Re: Read a column; Compare strings for close (not exact) matches by Codon (Friar) on Jul 07, 2005 at 18:49 UTC
You could try one of the /sounds like/ type of modules from CPAN. Text::Metaphone and Text::Soundex are two that I have used. Both have limitations. It really depends on what you are willing to consider a "close match". Do you want 'Don Banks' to be a close match for 'Dawn Binx'? You may get odd results. Alternately, you will need to better define what constitutes a "close match". Is it something that a human would recognize, but is hard to define in programmatic ways? Off-by-one type matches you may be able to program, but it could be error-prone and expensive (time intensive to run). Any additional info you can supply here would help us better guage what you are trying to accomplish. Ivan Heffner Sr. Software Engineer, DAS Lead WhitePages.com, Inc.	[reply]
Re^2: Read a column; Compare strings for close (not exact) matches by eyidearie (Novice) on Jul 07, 2005 at 19:03 UTC
Hi, Thanks everyone, I looked at the soundex module, but somewhere it said that it only considered English words and pronounciations... some of the names I have to work with are Indian, Chinese and even African :-( The problem in more details: I have a group of people calling two different helpdesks. They give their names to be identified. I need to find out which people call both helpdesks, and I can only use their names as identification: they do not give their IDs, and their departments change quite often so that would be not useful to compare. But these can be spelled wrongly by the helpdesk personnel; also, for example, a Robert Carlos could give his name as Bob Carlos sometimes :-( I don't know that I can do much about short forms of names, but I would like different spellings to be identified as the same person as much as possible. Thank you very much, Eyi.	[reply]
Re^3: Read a column; Compare strings for close (not exact) matches by Transient (Hermit) on Jul 07, 2005 at 19:07 UTC
Lingua::EN::MatchNames would be a start - I'm not sure how much support there is for indian/chinese/african names	[reply]
Re: Read a column; Compare strings for close (not exact) matches by Transient (Hermit) on Jul 07, 2005 at 18:43 UTC
Maybe Text::Soundex could help you out on this one.	[reply]

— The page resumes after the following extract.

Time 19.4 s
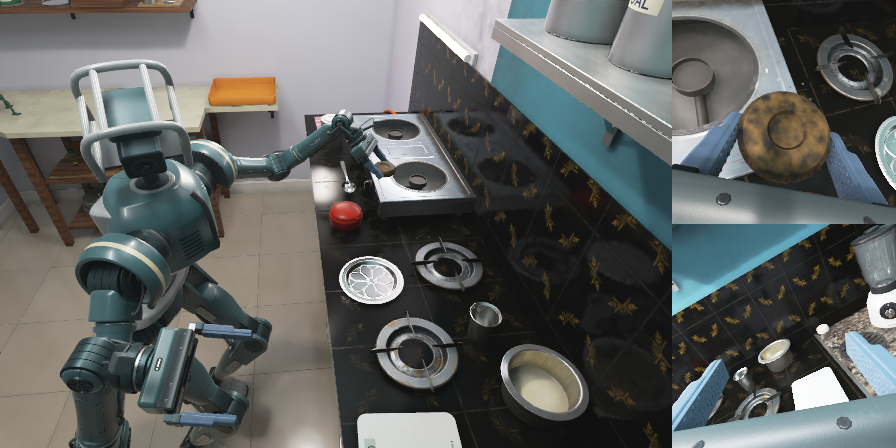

Re^2: Read a column; Compare strings for close (not exact) matches by eyidearie (Novice) on Jul 07, 2005 at 19:08 UTC
Thanks Transient. I'm looking at it, but I'm not sure it'd work for non-English names :-( But I'll try and see what results I get.	[reply]
Re: Read a column; Compare strings for close (not exact) matches by ww (Archbishop) on Jul 07, 2005 at 18:45 UTC
try some of these: approximate match	[reply]
Re^2: Read a column; Compare strings for close (not exact) matches by eyidearie (Novice) on Jul 07, 2005 at 19:06 UTC
Thanks ww, this is certainly helpful. Checking it out...	[reply]
Re: Read a column; Compare strings for close (not exact) matches by Limbic~Region (Chancellor) on Jul 07, 2005 at 19:07 UTC
eyidearie, I already gave some advice over here, which I will repeat here for the benefit of everyone. That is to look at a few modules on CPAN, and see if they fit your needs. Win32::OLE Spreadsheet::ParseExcel String::Approx Text::Levenshtein If you need more specific help after that, come back and augment your question with more details. Cheers - L~R	[reply]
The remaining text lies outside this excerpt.